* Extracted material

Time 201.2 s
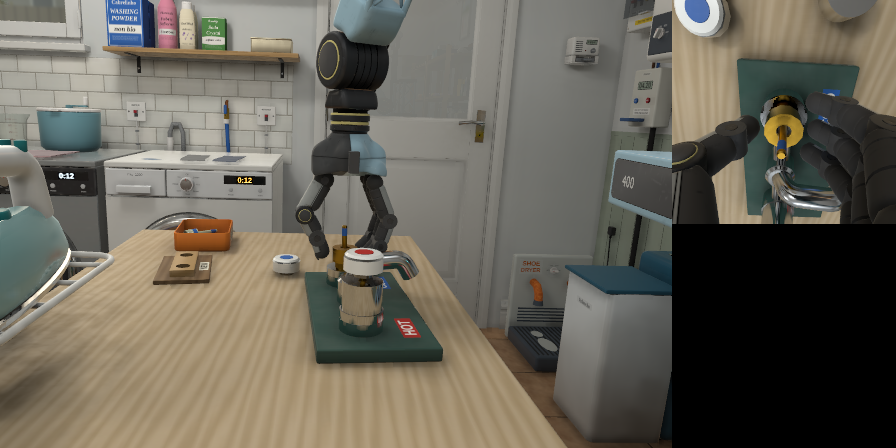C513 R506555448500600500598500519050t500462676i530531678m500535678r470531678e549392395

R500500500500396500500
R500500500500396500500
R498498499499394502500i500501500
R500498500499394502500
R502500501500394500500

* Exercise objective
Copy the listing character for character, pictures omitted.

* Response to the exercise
Time 201.2 s
C513 R506555448500600500598500519050t500462676i530531678m500535678r470531678e549392395

R500500500500396500500
R500500500500396500500
R498498499499394502500i500501500
R500498500499394502500
R502500501500394500500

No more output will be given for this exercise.